Thursday, August 2, 2018

Book Review of Cecilia's Diary by Erma Cuizon





Bird by bird (Sunstar Weekend)

Cecilia’s Diary
By Erma M Cuizon

When was the (first and/or) last time you read a real-life diary in a book form?

There are memoirs but they are actually written today in retrospect or in retirement. A memoir isn’t what we’re talking about here. Even the Diary of Anne Frank isn’t quite it.

It’s different when the diary has been written by a local girl in a normal time and now she is a novelist. The diary belongs to a Cebuana fictionist Cecilia Manguera Brainard who now lives in California and teaches writing at UCLA. It’s one she first wrote when she was 15.

From the diary, you could see she has been a girl in town, a neighbor, a classmate, part of the gang, so familiar and real as though she were there in your past.
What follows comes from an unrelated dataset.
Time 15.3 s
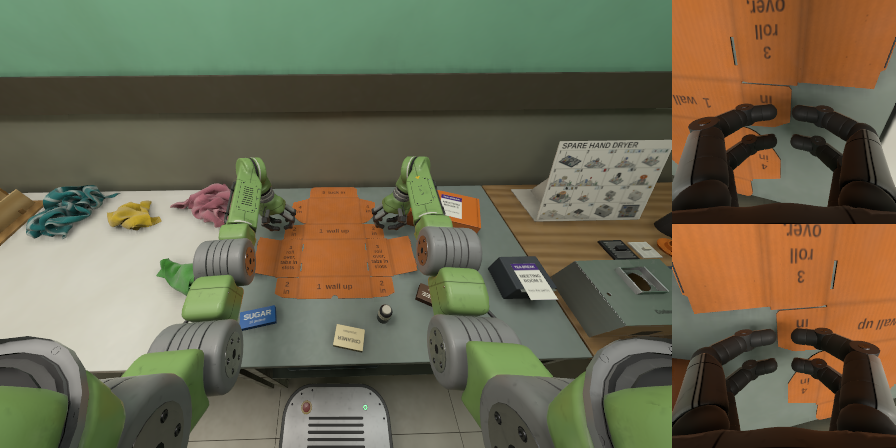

As a teener at 18, she had regularly gone to places and times that aren’t there anymore. She went dancing at Sandtrap in Magellan Hotel (where the late pianist Marcial Sanson played), the Discotheque somewhere else, or listened to nightclub singers at Eddie’s Log Cabin and watched the city from a romantic view above the skylines at Diamond Tower. She has gone to all the fun get-together in upper town when parties were held in homes, if not in Casino Espanol only, such as the Bachelor and Fermina annual gigs. There was a drive-in nook called Dairy Queen.

Just off the press, Cecilia’s Diary 1962-1969 (published Anvil), is a memory piece for Cebuanos who grew up in that era. It’s so honest, you feel as though you’ve peeped into a private room. More than that, you’re in the room, the young girl’s distress and joys are yours.

The diary of Cecilia will remain to be a diary of a colegialia, originally written in long hand in 1962. She has hardly changed anything in it except correct some grammar lapses and changed some names.

But more than that, the diary is a look back at a special decade, the 60s. That was a time when young girls wore party dresses made of breathless organdy that went with “flowers, ribbons, pearls, diamonds”. Jack Kennedy was assassinated, Chubby Checker came, interesting Peace Corps Volunteers arrived in town, Birdman of Alcatraz was shown, guileless children played jackstones, the Vietnam was stepped up.

With this as backdrop, Cecilia kept wondering whether she’d become a nun, or get married, or even be a psychiatrist (after watching a crazy woman in Danao).

The diary changes as Cecilia matures, even in the way she wrote then. A 1966 entry says: “Time, what is time— death, bird, growing up, growing old. Just a stupid old cycle. Like water which dries up, gets carried by the soft fluffy clouds, and falls down again to the waiting earth.”

Yes, someone else’s diary could be like your own story.